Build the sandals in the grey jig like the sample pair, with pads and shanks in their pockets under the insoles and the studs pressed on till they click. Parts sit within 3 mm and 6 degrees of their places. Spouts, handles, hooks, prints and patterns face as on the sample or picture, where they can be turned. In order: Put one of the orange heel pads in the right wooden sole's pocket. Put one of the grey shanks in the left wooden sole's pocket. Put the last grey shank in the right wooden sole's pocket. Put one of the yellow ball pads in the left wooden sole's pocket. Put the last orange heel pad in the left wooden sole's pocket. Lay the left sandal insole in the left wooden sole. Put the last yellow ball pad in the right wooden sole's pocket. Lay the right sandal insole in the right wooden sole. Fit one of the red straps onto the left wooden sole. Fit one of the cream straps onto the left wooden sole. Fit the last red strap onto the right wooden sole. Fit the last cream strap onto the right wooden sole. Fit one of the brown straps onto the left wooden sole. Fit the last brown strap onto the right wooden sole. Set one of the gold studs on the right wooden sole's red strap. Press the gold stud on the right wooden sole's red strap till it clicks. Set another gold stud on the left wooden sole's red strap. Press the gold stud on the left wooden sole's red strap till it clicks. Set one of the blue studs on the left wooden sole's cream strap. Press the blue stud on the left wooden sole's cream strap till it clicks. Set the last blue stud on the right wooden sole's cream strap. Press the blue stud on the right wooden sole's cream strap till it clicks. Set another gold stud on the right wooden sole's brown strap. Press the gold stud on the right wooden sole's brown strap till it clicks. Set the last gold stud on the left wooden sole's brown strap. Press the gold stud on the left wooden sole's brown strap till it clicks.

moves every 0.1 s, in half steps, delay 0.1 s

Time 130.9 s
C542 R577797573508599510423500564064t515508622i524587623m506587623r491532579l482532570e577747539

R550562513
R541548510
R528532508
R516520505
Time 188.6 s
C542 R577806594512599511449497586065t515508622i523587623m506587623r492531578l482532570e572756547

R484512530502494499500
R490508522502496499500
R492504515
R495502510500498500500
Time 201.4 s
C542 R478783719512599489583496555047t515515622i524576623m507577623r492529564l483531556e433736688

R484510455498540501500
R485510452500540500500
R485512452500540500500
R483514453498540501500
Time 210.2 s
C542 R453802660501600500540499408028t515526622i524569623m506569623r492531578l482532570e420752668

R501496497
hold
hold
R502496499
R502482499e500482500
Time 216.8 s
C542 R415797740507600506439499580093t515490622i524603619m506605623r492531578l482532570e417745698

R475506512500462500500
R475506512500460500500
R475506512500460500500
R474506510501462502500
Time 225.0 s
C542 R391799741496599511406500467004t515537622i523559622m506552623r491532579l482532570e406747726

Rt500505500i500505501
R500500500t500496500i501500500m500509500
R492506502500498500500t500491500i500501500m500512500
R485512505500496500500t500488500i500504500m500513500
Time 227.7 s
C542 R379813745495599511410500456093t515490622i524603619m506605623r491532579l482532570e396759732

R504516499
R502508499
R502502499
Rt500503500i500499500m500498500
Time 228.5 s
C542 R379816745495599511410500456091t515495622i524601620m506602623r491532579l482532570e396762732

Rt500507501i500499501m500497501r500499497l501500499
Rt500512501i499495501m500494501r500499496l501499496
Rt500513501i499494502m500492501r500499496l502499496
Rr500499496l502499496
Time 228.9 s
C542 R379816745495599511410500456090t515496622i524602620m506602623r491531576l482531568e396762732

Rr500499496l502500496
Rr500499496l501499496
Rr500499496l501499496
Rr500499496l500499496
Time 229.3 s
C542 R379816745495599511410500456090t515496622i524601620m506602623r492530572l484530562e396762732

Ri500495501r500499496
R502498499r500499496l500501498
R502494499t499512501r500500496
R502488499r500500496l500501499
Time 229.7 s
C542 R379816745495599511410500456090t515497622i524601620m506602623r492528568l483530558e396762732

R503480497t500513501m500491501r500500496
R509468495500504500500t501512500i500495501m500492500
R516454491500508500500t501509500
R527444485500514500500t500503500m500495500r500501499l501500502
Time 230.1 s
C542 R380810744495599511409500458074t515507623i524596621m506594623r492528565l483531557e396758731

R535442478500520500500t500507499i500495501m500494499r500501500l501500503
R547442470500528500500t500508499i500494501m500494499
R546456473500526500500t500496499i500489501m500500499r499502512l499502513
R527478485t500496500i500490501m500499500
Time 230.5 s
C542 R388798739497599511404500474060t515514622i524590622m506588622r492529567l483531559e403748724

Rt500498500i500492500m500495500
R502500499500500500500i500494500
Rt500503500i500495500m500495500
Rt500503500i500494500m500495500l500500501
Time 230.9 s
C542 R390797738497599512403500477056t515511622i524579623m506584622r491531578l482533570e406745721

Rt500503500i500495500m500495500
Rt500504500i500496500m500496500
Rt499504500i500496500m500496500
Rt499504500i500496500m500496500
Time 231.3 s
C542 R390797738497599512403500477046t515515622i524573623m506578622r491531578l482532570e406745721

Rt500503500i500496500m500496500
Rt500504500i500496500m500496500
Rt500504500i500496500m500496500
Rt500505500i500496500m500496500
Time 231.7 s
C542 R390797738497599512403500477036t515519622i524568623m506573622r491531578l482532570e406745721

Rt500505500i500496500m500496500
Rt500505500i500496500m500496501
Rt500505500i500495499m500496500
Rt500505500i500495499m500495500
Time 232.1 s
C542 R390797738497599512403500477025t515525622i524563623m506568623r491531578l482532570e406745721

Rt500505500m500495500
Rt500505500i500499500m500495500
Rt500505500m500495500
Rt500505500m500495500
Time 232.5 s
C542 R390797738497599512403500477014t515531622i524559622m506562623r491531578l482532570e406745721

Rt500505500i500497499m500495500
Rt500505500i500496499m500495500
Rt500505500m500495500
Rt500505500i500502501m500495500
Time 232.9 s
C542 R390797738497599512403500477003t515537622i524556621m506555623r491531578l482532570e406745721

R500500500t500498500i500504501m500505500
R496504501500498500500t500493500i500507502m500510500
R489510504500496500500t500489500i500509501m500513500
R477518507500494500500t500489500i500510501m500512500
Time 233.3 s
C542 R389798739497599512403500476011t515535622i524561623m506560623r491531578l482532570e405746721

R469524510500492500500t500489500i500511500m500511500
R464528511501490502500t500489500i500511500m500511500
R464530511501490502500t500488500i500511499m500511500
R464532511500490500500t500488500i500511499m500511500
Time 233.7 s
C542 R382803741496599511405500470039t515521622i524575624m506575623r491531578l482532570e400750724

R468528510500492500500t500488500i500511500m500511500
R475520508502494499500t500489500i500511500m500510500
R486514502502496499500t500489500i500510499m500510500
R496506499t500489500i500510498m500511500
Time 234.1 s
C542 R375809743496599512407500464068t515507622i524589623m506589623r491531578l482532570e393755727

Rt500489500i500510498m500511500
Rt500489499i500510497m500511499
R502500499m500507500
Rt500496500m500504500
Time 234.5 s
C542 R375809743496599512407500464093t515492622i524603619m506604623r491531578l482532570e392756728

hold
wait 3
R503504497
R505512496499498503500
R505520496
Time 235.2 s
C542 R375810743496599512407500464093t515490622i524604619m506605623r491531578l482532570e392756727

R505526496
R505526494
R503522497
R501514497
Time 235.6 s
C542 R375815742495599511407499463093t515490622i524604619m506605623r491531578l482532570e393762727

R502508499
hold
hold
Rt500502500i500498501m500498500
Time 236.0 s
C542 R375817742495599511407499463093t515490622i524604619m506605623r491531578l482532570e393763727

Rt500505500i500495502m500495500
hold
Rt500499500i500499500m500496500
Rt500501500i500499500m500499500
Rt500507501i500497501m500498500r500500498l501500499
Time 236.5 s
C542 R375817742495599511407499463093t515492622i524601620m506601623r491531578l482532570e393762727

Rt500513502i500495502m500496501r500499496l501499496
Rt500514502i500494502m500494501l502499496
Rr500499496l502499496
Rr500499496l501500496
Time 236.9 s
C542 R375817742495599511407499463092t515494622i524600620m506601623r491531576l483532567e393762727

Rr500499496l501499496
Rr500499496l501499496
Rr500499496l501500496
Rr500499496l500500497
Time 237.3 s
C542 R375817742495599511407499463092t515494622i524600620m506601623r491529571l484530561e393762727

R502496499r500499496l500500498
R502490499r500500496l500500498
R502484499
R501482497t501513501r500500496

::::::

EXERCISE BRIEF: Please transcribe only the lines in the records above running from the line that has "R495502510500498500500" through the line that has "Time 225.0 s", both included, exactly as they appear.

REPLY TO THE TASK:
R495502510500498500500
Time 201.4 s
C542 R478783719512599489583496555047t515515622i524576623m507577623r492529564l483531556e433736688

R484510455498540501500
R485510452500540500500
R485512452500540500500
R483514453498540501500
Time 210.2 s
C542 R453802660501600500540499408028t515526622i524569623m506569623r492531578l482532570e420752668

R501496497
hold
hold
R502496499
R502482499e500482500
Time 216.8 s
C542 R415797740507600506439499580093t515490622i524603619m506605623r492531578l482532570e417745698

R475506512500462500500
R475506512500460500500
R475506512500460500500
R474506510501462502500
Time 225.0 s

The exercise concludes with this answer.